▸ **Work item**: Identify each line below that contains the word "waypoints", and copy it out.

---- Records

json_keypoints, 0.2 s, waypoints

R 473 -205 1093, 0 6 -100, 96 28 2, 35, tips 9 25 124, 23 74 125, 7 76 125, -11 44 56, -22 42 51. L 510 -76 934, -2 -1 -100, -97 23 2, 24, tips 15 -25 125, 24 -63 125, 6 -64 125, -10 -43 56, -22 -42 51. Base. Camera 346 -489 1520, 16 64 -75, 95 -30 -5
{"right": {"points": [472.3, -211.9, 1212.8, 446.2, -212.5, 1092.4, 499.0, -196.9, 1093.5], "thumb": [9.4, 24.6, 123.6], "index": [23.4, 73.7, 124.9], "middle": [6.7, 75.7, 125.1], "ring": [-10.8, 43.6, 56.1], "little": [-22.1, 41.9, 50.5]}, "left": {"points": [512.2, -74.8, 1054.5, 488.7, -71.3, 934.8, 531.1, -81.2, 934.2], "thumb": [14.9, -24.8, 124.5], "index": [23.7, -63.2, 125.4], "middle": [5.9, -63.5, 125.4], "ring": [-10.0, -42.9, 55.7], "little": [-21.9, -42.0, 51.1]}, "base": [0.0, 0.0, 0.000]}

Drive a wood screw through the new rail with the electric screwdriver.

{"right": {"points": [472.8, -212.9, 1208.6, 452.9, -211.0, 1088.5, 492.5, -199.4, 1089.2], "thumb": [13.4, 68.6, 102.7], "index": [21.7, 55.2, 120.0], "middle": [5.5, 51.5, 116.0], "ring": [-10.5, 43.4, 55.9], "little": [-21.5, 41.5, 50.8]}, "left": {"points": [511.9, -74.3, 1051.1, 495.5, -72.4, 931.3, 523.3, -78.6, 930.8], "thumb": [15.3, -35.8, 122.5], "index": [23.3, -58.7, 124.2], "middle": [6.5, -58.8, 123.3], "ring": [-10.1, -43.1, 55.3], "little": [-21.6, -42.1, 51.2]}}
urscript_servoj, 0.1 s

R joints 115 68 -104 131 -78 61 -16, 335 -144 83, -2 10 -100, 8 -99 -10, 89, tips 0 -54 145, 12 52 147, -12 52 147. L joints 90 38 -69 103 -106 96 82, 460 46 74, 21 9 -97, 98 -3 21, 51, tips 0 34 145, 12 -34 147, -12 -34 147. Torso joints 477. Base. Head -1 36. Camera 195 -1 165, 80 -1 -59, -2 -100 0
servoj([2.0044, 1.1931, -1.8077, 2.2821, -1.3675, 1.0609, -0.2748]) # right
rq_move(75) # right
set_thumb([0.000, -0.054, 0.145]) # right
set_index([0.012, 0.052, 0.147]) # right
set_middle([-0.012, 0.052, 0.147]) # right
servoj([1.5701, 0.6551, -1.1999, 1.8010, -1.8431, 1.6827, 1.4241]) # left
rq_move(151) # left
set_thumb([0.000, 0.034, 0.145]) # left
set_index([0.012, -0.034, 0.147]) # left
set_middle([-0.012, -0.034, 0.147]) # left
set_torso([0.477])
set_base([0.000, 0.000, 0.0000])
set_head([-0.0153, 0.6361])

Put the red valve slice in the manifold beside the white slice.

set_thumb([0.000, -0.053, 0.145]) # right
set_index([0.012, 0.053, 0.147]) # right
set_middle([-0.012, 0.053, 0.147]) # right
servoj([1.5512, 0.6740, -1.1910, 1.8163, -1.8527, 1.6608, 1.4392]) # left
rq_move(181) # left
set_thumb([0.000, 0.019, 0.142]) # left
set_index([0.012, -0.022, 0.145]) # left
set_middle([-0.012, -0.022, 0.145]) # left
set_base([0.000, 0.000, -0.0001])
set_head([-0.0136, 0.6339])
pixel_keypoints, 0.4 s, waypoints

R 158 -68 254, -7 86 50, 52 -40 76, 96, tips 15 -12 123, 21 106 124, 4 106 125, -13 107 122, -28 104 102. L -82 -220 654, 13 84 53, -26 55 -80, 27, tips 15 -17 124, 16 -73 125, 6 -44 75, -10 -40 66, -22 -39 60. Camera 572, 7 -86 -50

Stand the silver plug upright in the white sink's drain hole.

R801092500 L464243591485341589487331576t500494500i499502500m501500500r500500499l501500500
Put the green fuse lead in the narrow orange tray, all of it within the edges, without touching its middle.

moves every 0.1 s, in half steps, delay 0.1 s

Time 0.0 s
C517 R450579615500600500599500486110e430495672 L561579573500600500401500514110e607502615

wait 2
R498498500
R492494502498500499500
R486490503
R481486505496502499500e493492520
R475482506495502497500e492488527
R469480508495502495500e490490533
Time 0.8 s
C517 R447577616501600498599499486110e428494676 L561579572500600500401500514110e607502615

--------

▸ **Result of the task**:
json_keypoints, 0.2 s, waypoints
pixel_keypoints, 0.4 s, waypoints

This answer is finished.